I understand that with LSTM, this data needs to be reshaped into three dimensions:
Batch Size
Time Steps
Features
My initial idea was to use some sort of medium batch size (to allow for the best generalization). Also, to look back at 10 days of history as the Time Step. Features as Open, High, Low, Volume, Close.
Here is where I am a bit stuck. I have two questions specifically:
What is the approach for breaking the data into the new representation (transforming it)?
How do we take this and split it into the train, test, and validation sets? I am having trouble conceptualizing exactly what is being broken down. My initial thought was to use sklearn:
train_test_split()
But this does not seem like it will work in this case.

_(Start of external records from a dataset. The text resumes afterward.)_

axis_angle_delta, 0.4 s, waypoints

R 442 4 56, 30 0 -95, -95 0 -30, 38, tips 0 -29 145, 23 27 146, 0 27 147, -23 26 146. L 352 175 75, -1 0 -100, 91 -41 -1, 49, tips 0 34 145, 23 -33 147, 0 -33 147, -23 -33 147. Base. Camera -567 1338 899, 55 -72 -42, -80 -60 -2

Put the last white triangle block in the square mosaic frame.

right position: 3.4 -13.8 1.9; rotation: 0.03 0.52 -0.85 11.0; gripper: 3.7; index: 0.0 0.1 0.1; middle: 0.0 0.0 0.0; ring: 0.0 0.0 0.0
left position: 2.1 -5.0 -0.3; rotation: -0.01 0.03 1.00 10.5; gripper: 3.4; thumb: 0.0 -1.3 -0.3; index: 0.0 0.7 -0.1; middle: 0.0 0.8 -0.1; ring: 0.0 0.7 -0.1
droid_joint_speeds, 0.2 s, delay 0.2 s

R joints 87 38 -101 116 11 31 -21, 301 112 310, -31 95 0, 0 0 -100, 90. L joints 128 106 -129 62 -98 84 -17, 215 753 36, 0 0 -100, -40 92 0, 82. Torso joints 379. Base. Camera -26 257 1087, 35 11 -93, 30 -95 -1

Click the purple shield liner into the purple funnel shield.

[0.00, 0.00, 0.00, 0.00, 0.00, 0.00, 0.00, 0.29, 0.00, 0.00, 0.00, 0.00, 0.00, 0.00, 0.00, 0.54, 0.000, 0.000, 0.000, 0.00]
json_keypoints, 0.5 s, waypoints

Obviously, once the data has been transformed and then split it is easy building the Keras model. It is just a matter of calling fit.(data).
Any suggestions or resources (pointing in the right direction) would be greatly appreciated.
My current code is:
from sklearn.model_selection import train_test_split
# Split the Data into Training and Testing Data
tsla_train, tsla_test = train_test_split(tsla)
tsla_train.shape
tsla_test.shape
from sklearn.preprocessing import MinMaxScaler
# Scale the Data
scaler = MinMaxScaler()
scaler.fit(tsla_train)
tsla_train_scaled = scaler.transform(tsla_train)

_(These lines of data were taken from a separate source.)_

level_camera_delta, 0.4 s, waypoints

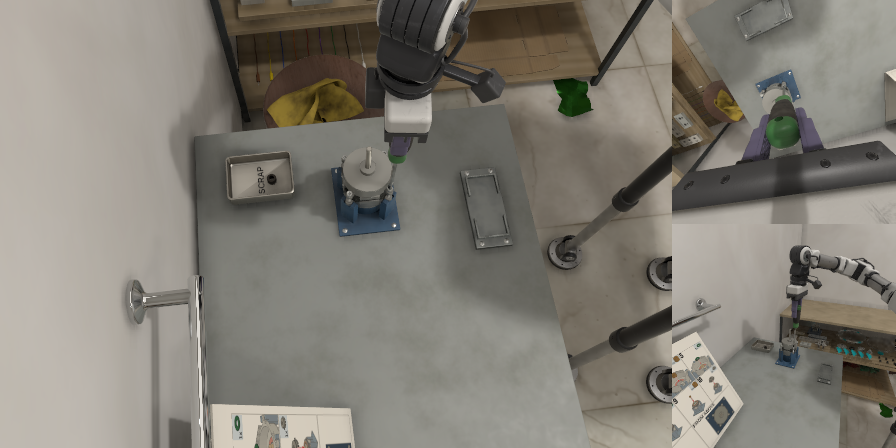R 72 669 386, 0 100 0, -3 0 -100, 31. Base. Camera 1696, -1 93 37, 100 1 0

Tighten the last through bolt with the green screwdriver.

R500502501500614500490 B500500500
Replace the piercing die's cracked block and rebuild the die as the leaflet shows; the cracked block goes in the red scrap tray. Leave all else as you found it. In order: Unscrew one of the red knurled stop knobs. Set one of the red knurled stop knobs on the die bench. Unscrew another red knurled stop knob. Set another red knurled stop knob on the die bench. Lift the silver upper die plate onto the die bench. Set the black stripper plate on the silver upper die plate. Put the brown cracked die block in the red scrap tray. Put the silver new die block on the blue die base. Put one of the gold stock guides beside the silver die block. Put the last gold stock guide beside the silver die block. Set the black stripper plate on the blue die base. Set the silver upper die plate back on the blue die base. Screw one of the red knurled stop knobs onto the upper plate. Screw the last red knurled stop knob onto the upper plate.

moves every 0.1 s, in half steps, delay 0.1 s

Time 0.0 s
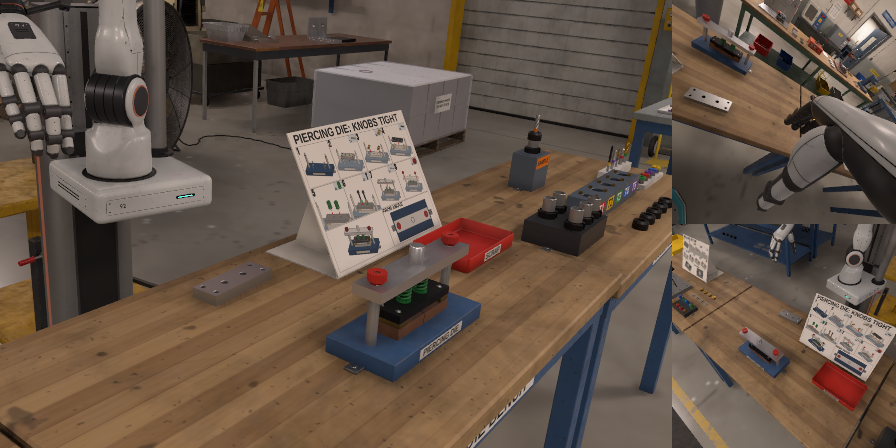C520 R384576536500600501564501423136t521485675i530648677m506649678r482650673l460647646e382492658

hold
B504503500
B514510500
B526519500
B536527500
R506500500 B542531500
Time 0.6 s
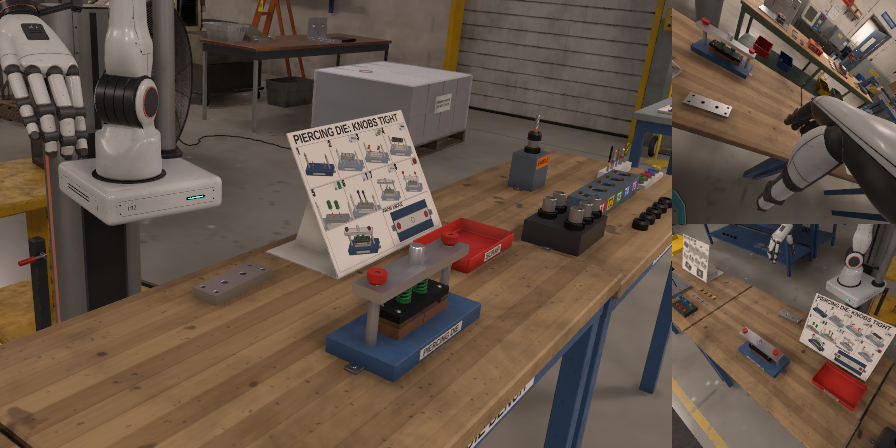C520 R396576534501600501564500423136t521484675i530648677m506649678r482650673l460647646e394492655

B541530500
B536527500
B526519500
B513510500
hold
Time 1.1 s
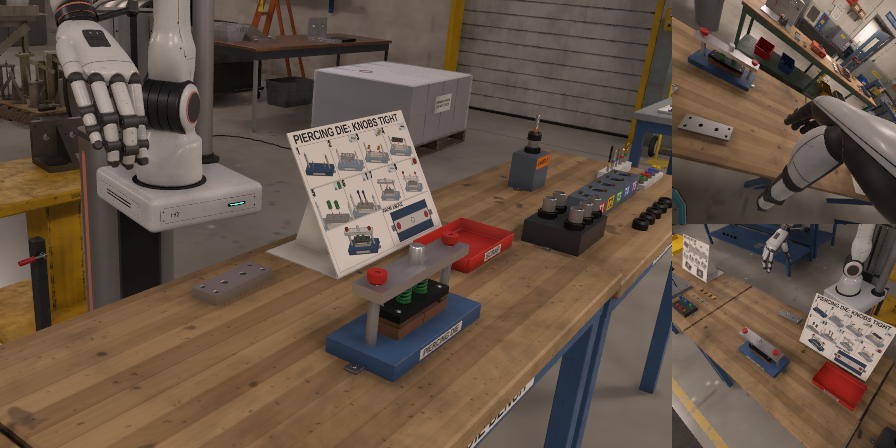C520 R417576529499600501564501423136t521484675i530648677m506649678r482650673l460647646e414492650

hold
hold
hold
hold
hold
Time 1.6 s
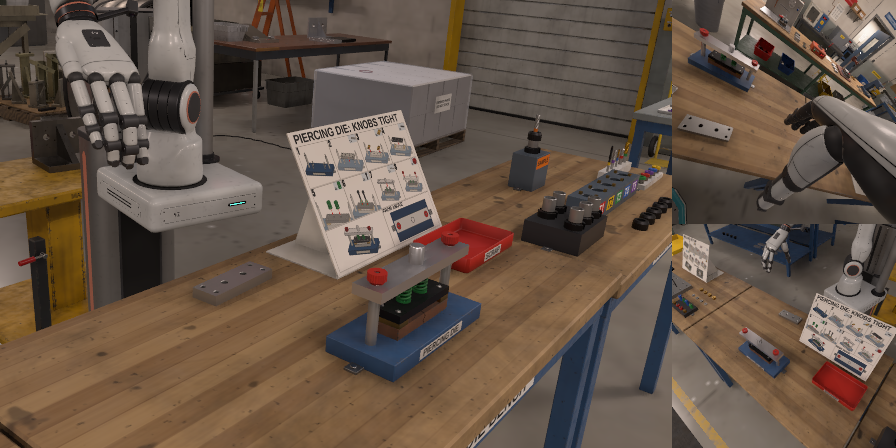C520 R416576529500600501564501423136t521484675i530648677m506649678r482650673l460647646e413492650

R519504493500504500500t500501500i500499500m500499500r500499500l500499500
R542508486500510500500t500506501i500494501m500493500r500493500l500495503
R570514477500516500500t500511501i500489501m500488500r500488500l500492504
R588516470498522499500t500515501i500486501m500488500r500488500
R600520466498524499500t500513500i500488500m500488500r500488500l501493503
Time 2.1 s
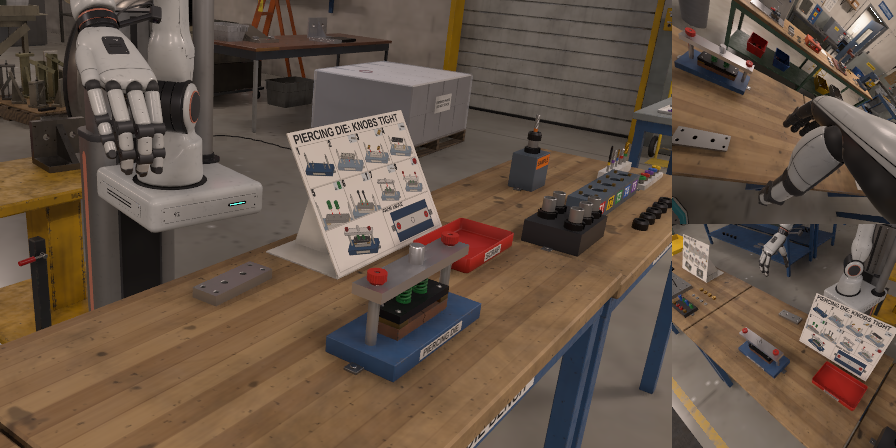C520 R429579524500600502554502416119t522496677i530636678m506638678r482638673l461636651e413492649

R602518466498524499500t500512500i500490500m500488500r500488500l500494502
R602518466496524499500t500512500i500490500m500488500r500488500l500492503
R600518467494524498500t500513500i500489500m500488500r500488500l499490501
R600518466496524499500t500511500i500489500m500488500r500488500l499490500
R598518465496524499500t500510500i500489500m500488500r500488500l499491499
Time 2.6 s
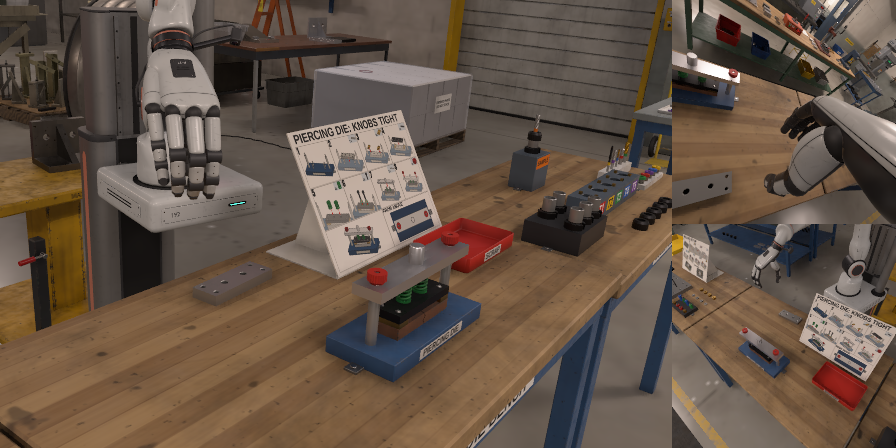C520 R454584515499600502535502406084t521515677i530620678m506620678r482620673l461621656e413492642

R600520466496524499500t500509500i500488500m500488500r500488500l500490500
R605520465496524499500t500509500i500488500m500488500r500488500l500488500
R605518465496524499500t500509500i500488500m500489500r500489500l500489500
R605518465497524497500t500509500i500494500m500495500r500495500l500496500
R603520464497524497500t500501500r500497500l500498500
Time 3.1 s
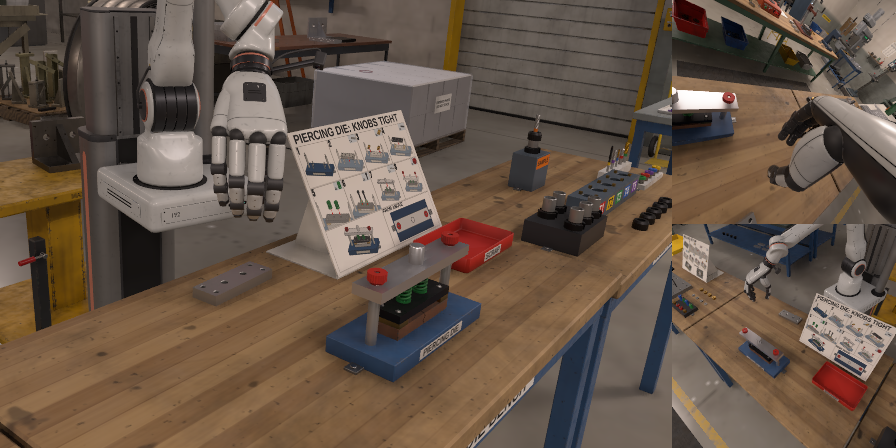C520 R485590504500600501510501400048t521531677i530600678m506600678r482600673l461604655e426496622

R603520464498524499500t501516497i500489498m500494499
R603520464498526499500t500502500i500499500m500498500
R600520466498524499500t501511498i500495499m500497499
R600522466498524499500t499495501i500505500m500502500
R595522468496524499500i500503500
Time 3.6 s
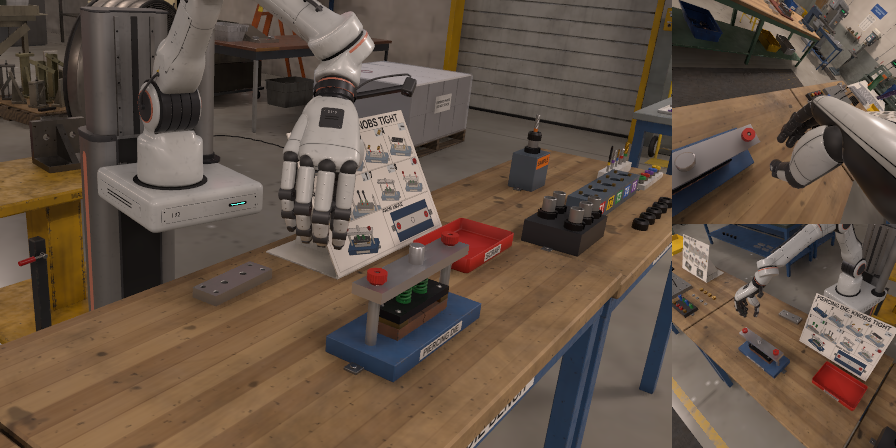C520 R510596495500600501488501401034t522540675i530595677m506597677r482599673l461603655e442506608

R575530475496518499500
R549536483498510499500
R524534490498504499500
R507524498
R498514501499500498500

tsla_test_scaled = scaler.transform(tsla_test)
# Define the parameters of the model
batch_size = 20
# Set the model to look back on four days of historical data and
try to predict the fifth
time_steps = 10
from keras.models import Sequential
from keras.layers import LSTM, Dense
lstm_model = Sequential()
There is some explanation found in this post here.